Поначалу это был лишь тихий ропот, едва слышный шелест на задворках мироздания, который тонул в оглушительном хоре жизни. Но Аэрон был могуществен, а его воля, направленная на одну-единственную цель, была непоколебима, как закон тяготения. Он пел свою разрушительную песнь день за днём, год за годом, век за веком. Он не спал, не ел, не отвлекался. Он был лишь голосом, провозглашавшим конец всех голосов. И песнь пепла росла. Набирала силу, как раковая опухоль на теле мира, пожирая здоровые клетки бытия.
Она начала гасить эхо песни сотворения. Реки, чьи воды были когда-то застывшими аккордами, останавливались, их течение замирало, а поверхность становилась матовой и мёртвой.

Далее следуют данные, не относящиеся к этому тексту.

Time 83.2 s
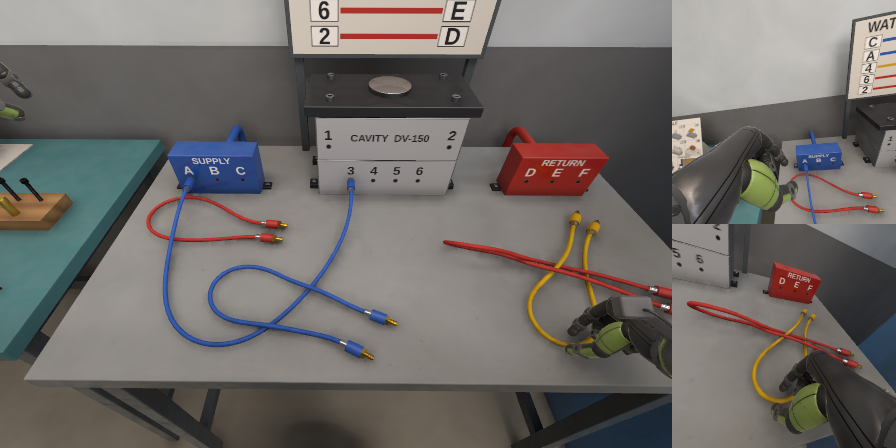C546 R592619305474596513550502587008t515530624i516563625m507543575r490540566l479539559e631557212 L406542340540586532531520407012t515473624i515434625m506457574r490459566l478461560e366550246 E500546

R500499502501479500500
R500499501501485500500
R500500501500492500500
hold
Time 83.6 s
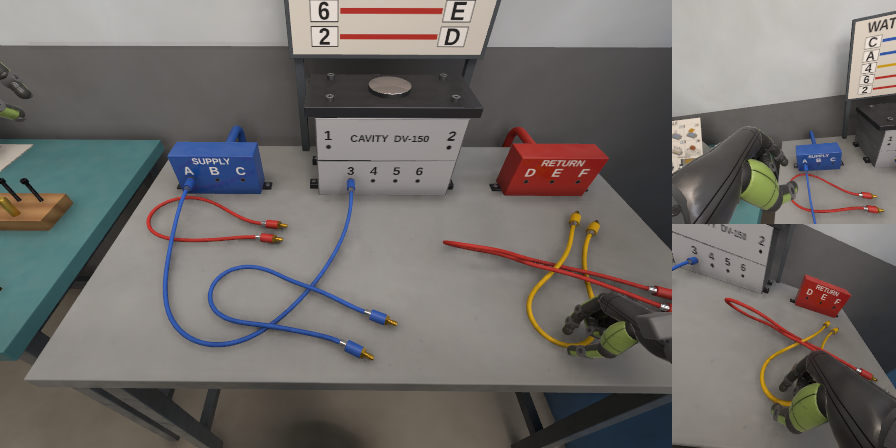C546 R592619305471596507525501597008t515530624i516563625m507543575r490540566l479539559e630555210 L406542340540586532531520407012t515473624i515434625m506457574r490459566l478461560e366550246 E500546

Леса, чьи листья шелестели сложнейшими ритмами, замирали, будто застигнутые врасплох. Магия, что была самим дыханием мира, кровью в его жилах, начала иссякать, оставляя после себя пустоту, онемение, которое смертные с ужасом назвали Молчанием. Аэрон не стремился завоевать мир. Он стремился его отменить. Его слуги, беззвучные тени, рождённые из самого пепла его песни, стали появляться на окраинах обитаемых миров, неся с собой не смерть в привычном понимании, а полное стирание, растворение в беззвучном вакууме, из которого когда-то всё и началось.
Но песнь сотворения, хоть и ослабленная, раненая, изуродованная, ещё звучала. Она, как живой организм, борющийся со смертельной болезнью, отчаянно цеплялась за жизнь. Она находила свои последние, слабые отголоски в самых неожиданных местах: в упорном шепоте ветра, что пытался раскачать ветви древнего дуба; в яростном, ритмичном стуке молота о раскалённый металл в деревенской кузнице, где кузнец боролся с хаосом, придавая ему форму; в терпеливом, монотонном перелистывании страниц в пыльной библиотеке, где одинокий учёный пытался услышать в буквах и словах утерянную музыку.

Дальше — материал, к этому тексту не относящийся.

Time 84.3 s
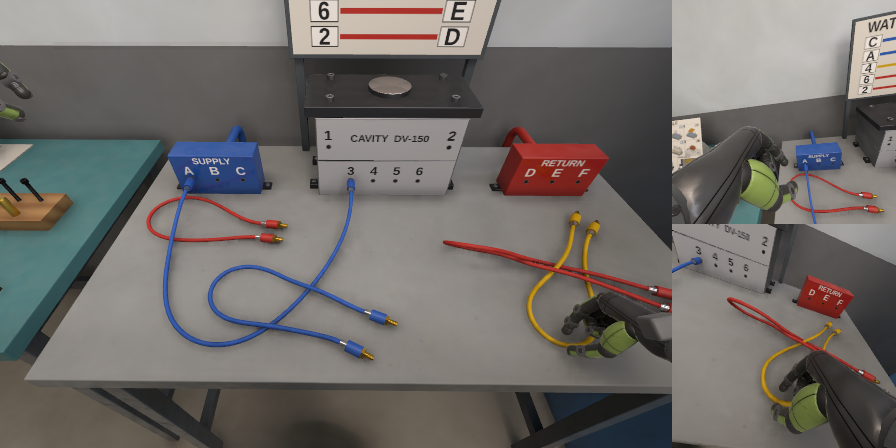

Она искала проводников. Голоса, которые смогут стать её последним криком, её последней молитвой, её последней надеждой в надвигающейся тьме тишины. И, в величайшей из всех возможных ироний, её взор упал не на могущественных богов, которые уже пали, бежали или отвернулись, а на тех самых хрупких, несовершенных смертных, чьи короткие, полные боли и страдания жизни и стали той самой искрой, что свела с ума Аэрона. Судьба всего сущего была отдана на откуп тем, кого первый сын счёл недостойными великой Песни. Была ли это последняя, отчаянная шутка умирающего мирозения? Или та самая, решающая, диссонирующая нота, которая, войдя в противоречие с песнью пепла, способна породить новую, невообразимую, живую гармонию?
Ответа не было. Лишь звенящая тишина, предвещавшая бурю, да шепот пепла на ветру, обещавший конец всем историям.
Глава 1: Шёпот угасания
Городок Эрлин, затерянный среди холмов, похожих на застывшие зелёные волны, был местом, где время текло иначе. Оно не бежало стремительным потоком, как в шумных портовых городах на юге, и не тянулось бесконечной унылой лентой, как в северных степях. Время в Эрлине было похоже на медленный, ленивый ручей, который тихо журчал меж камней, никуда не торопясь. Воздух здесь был густым и сладким от запаха спелых яблок, хвойной смолы и влажной земли после дождя. Казалось, сама жизнь в этом месте нашла свой идеальный, неторопливый ритм.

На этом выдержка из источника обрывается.